Огнев застегнул шинель и удивленно взглянул на посетителя, который и после сказанного почему-то не уходил и, казалось, нисколько не был огорчен отказом.
— Вы, сударь, что-то еще хотели?
— Да, одну минуту вашего внимания. Дело в том, Иван Дмитриевич, что у меня предписание на ваше имя. Вот, прошу вас. — С этими словами Котляревский вынул из-за обшлага шинели и подал несколько озадаченному Огневу конверт, надлежащим образом опечатанный большой сургучной печатью. Оглядев печать, скорее по привычке, нежели с целью проверить, цела ли она, Огнев взломал ее и разорвал конверт.
Прочел предписание, затем еще раз. В бумаге было несколько фраз, и, чтобы прочесть их, не требовалось много времени, но Огнев читал медленно, будто желал удостовериться, что перед ним не поддельное письмо, а настоящее. Вдруг он — о чудо! — преобразился, холодные серые глаза его потеплели, на скулах вспыхнул румянец; пригласил Котляревского присесть, хотел было тут же снять свою шинель и треуголку, но Иван Петрович извинился и спокойно сказал:
— Я, разумеется, приду к вам, и не раз, но сейчас я бы желал...
— Да, я понимаю, вы бы желали тотчас?..
— Совершенно верно, Иван Дмитриевич. С вашего позволения, я бы посетил Дом, то есть место моей будущей службы.
— Извольте. Я как раз еду в ту сторону.
Невысокие воротца. Квадратный вытоптанный двор. Дом в восемь окон. Длинный, приземистый, крытый камышом.
За домом — сад, уже облетевший, черные деревья тянут к неласковому небу тонкие беззащитные ветви. В глубине двора, под высоким плетнем, — колодец; журавль, раскачиваясь, перечеркивает низкое серое небо надвое. Колодец почему-то не закрыт — недоглядели; а ведь здесь дети, никто и не заметит, как беда случится. О чем думаешь, господин надзиратель, не успел еще порога переступить, а уже недостатки ищешь?
Огнев всю дорогу повторял одно и то же, будто дятел долбил: нелегко, может, даже очень нелегко будет, но вы согласились, сударь, не жалуйтесь после. Дети — они, конечно же разные, особенно трудные те, которые не понимают, как важно прилежно учиться, быть внимательными и послушными, а посему приходится вести с ними бесконечные словесные дуэли, то есть убеждать, просить, доказывать, но часто, как это и случается, у таких детей отсутствует слух, тогда — волей-неволей — применяется, как бы сказать поточнее, в некотором роде... принуждение.
— Имеете в виду... телесные наказания?
— Иногда и... это.
— Но сие предосудительно, более того, я слышал: сие запрещено.
— Вы так думаете? — Левая бровь на сухом лице директора училищ вскинулась вверх: как вы, сударь, наивны. Но сказал Огнев другое: — Впрочем, да, запрет существует... Однако поживете — и убедитесь сами, что в нашем деле важнее и какая из метод лучше. Педагогика, сударь, наука древняя и, несмотря на то, весьма, весьма не изучена. Каждый в ней свои стежки открывает.

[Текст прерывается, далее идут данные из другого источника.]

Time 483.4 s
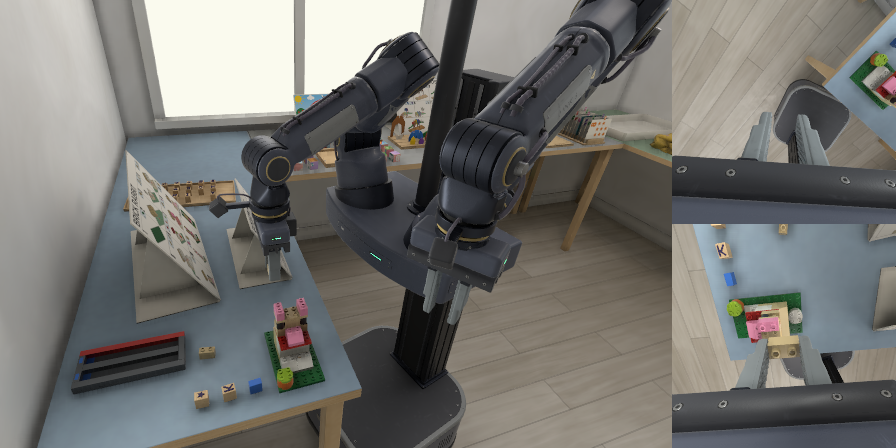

Коляска остановилась, можно было выходить, но Огнев не торопился, он продолжал развивать свои мысли: начал рассказывать, как отличается воспитание в одной стране от воспитания в другой, вспомнил древнюю Спарту, где слабых детей сбрасывали со скал в море, а в юношестве воспитывали выносливость и смелость; говорил о Китае и народах Индии, упомянул имена Коменского и Песталоцци, осудил метод воспитания Жан-Жака Руссо.
— Я сию методу не приемлю, впрочем, ее мало кто и знает у нас. Руссо кличет ближе к природе, а ведь так весьма легко воспитать и свободомыслие.

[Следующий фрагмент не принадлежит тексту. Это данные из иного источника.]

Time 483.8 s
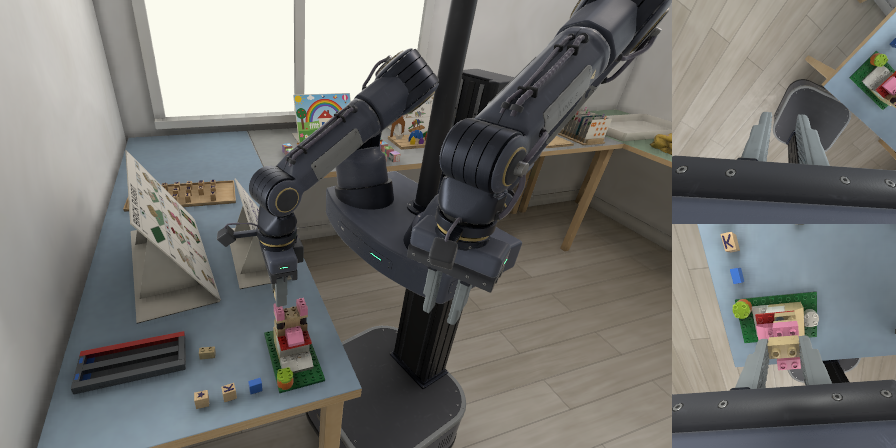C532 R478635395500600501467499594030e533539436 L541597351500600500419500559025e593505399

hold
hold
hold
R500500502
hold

Котляревский, чтобы не истолковали его возражения как излишнюю самоуверенность, молчал. Он не верил, не представлял себе, что детей, отданных родителями на воспитание, кто-то смеет наказывать за то, что они не смогли быстро, как, может, хотелось господам наставникам, уразуметь преподанные уроки. И это в наш просвещенный век! Неужто невозможно ребенка, что как воск мягок, убедить в пользе учения? Неужто нет способа вызвать у отрока любознательность к непостижимо захватывающим тайнам науки?

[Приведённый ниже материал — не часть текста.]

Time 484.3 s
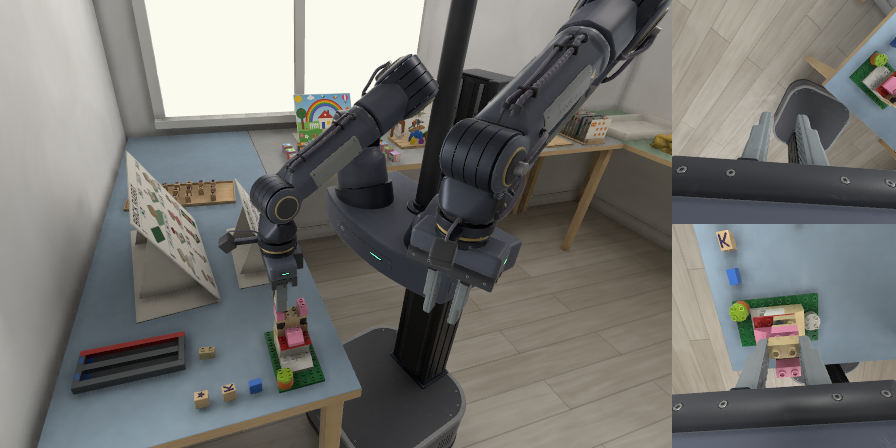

— Не отрицаю, сударь, — продолжал говорить Огнев, поднимаясь на крыльцо по скрипучим ступеням, — не все одинаковы, имеются и прилежные, работать с такими — одно приятство. — Высоко поднимая ноги, обутые в глубокие галоши, он первым вступил в темные сени. — Но есть у нас и случайные на стезе науки, это беда наша. Забота, правда, об этом, прежде всего, господ учителей, хотя и надзиратель не должен оставаться в стороне в сем деле.